The Four Stages of the Catholic Ecumenical Movement

About fifteen years ago I wrote an article entitled History of Catholic Ecumenism, which was really a history of Catholic Ecumenism from Pope Leo XIII (late 19th century) until Vatican II. Though most Catholics assume that ecumenism in the Church didn’t start until after the Council, my article showed that there were in fact ecumenical efforts being undertaken before Vatican II, albeit in a somewhat minor fashion.

After Vatican II, of course, we saw an explosion of ecumenical work within the Catholic Church. At every level — from the Pope to the lowliest layman — efforts were made to bridge the gap between Catholics and our “separated brethren.” Much of this work was forgettable and had little impact, but some ecumenical endeavors have borne much fruit. I’m thinking especially of the pro-life movement, which, though not born of a desire for ecumenism, nevertheless has advanced the cause of Christian unity greatly over the years.

Over the past few years, however, there has been a shift in ecumenical work. Instead of simply discussing what unites us, many Catholics and non-Catholics are getting down to more concrete work. We can see this in the ongoing talks between the Catholic and Orthodox Churches, as well as the recent move by Pope Benedict to smooth the entrance of Anglicans into the Catholic fold.

As an overview of the history of Catholic ecumenism, I have identified four stages in the Church’s ecumenical work, which can be likened to learning to drive a car (stick with me, the analogy works, I think).

Stage 1: No privileges

Before a child reaches the proper age, he is not allowed to drive a car. What parents would allow their 10-year-old behind the wheel? This is appropriate, since the child does not have either the physical or mental preparation needed to properly handle the car.

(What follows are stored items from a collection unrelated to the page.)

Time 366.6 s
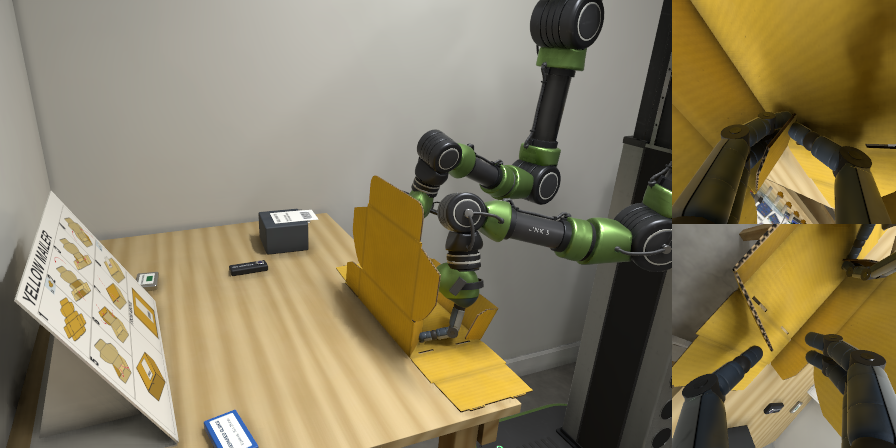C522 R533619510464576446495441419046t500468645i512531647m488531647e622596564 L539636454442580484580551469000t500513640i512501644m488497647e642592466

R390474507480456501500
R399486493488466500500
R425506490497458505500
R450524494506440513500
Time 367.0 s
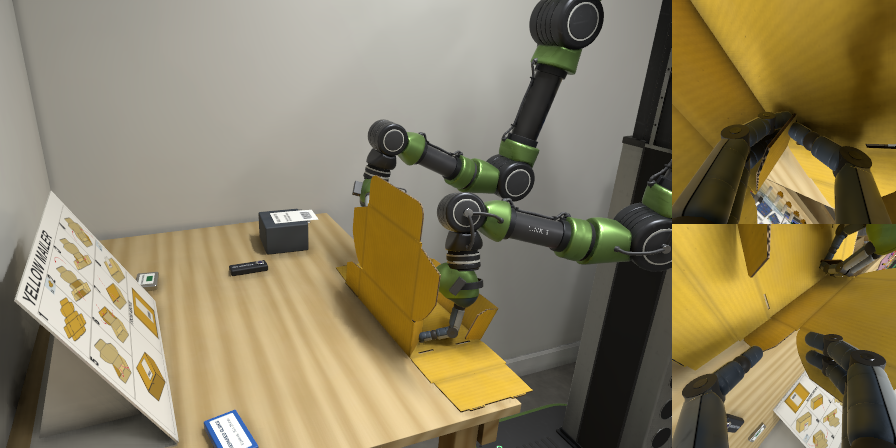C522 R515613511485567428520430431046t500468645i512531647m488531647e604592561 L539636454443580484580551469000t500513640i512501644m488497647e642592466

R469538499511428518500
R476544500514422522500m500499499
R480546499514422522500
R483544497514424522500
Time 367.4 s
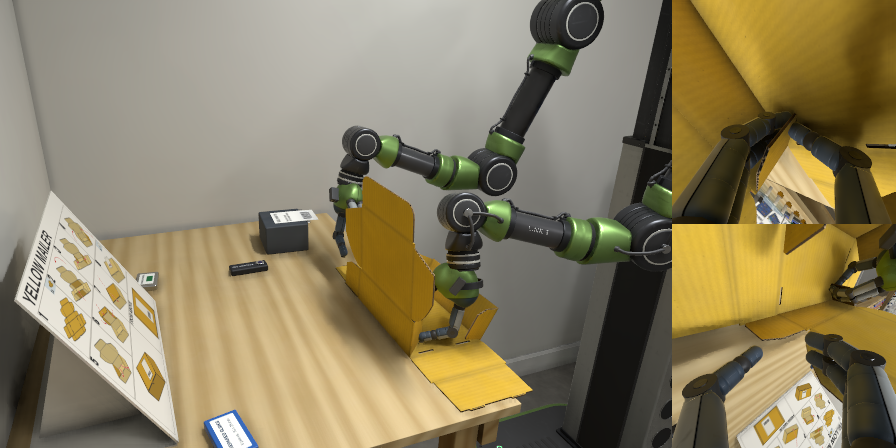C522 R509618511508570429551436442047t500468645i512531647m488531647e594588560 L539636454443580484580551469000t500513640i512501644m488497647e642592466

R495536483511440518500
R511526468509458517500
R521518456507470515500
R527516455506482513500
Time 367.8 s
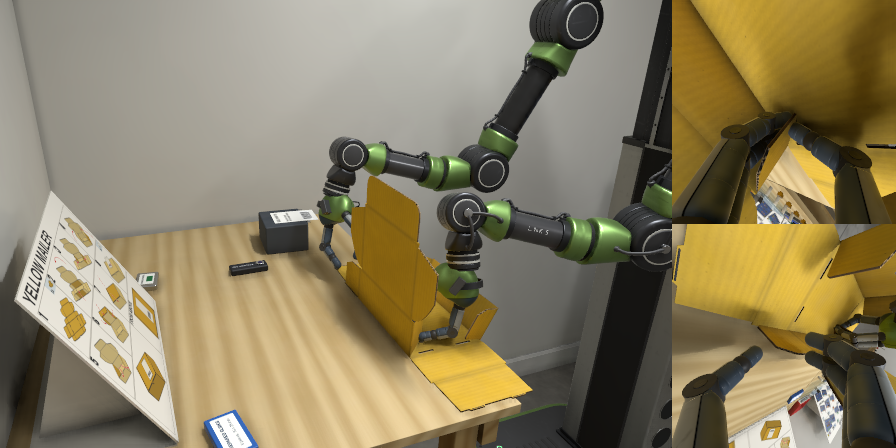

After the Reformation, this was the status of Catholic ecumenism. The Church was engaged in a battle for its very soul, and was not prepared to engage in ecumenical dialogue (nor were most non-Catholics interested in the discussion either). Thus, up until the late 19th century, Church leaders wisely banned Catholics from engaging in ecumenical work.

Stage 2: Learner’s permit

At some point a child is ready to learn to drive. But a wise parent doesn’t just throw him behind the wheel and say, “let ‘er rip!” First a potential driver is given a permit which gives him the right to drive, but with severe limitations, and usually only with the presence of an experienced driver in the car.

After Leo XIII, we can see that the Church entered the “learner’s permit” era of ecumenical relations. In this stage, some ecumenical dialogue was permitted, but under very strict conditions. In these first instances of contact between Catholics and non-Catholics, Catholic leaders were prudently assessing the situation and determining what exactly ecumenism would entail. But no one was ready yet to dive into full dialogue.

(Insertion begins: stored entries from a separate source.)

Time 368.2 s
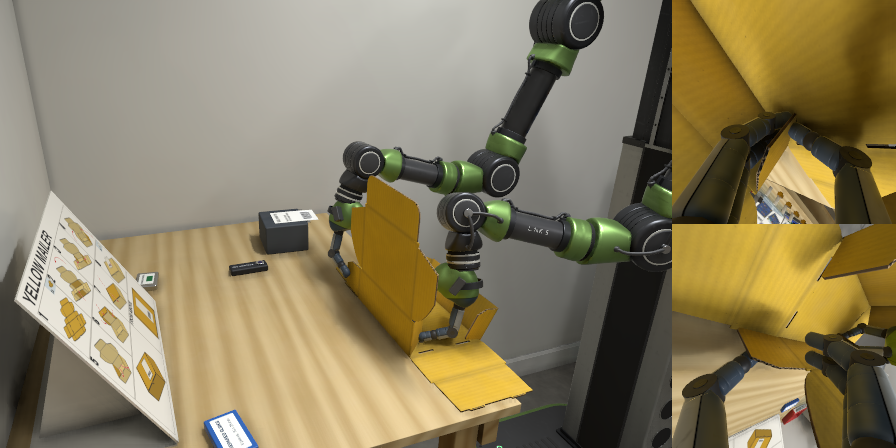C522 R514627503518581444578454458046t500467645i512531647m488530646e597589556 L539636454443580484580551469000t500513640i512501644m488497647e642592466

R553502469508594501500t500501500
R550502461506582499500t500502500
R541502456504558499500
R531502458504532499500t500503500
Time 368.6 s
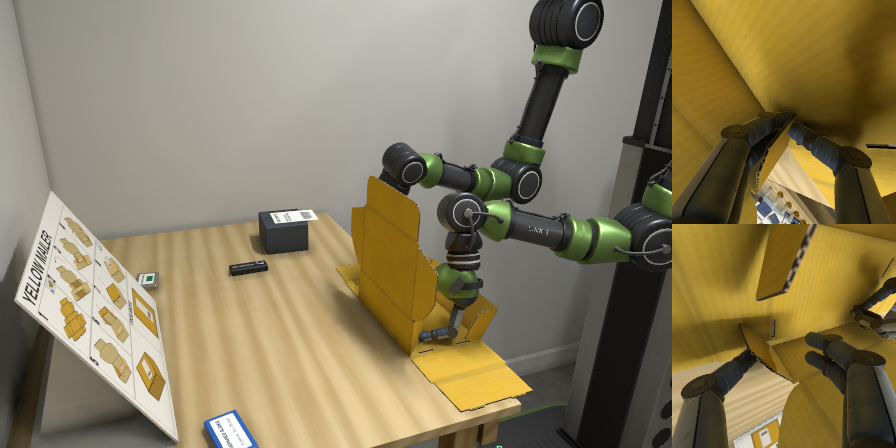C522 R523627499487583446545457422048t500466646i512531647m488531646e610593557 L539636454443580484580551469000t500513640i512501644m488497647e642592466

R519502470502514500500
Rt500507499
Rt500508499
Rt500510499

Stage 3: Getting the license

Eventually a child receives his license and he is now allowed to drive. What do most kids do in response? They drive just to drive. They don’t care where they are going. They don’t have a destination. They just want to drive. And this is not all bad: one only gets better at driving by actually driving. This is how one learns — from both his positive experiences and his mistakes. But obviously someone should not stay in this stage forever.

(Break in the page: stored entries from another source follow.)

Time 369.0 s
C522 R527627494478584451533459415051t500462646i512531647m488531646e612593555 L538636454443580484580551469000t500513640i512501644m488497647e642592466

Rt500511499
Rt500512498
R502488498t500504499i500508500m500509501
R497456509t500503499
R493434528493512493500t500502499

Vatican II was like the granting of a driver’s license to the Church for ecumenism. Now almost all conditions were lifted, and everyone started engaging in ecumenism for ecumenism’s sake. There often seemed to be little direction in the dialogue, but everyone enjoyed the ride. Like the new driver, this was useful in many ways: we could truly talk to one another and learn where we were united, and where we were divided. But one cannot stay in this era forever. You won’t get anywhere.

Stage 4: Directed towards a destination

After the enthusiasm for being behind the wheel wears off, the driver begins to see the importance of the destination over just driving. The typical person sees driving as the means to an end: to get to a specific location.

Pope Benedict, I believe, has instituted this phase in Catholic Ecumenism with his recent outreach to the Anglicans. No longer are we just to engage in ecumenism for ecumenism’s sake, but instead we are to engage in it with an eye to our destination: full communion as one Church. How exactly we get there is anyone’s guess (and only the Holy Spirit really knows), but it is impossible to get anywhere if you don’t know where you are going. Pope Benedict has advanced the ecumenical movement significantly by giving a clear indication of what the Catholic Church perceives is the eventual goal of ecumenism.

Let us pray for all involved in ecumenical efforts that one day soon we might arrive at our proper destination, in which all followers of Christ are in communion with one another in one visible Church.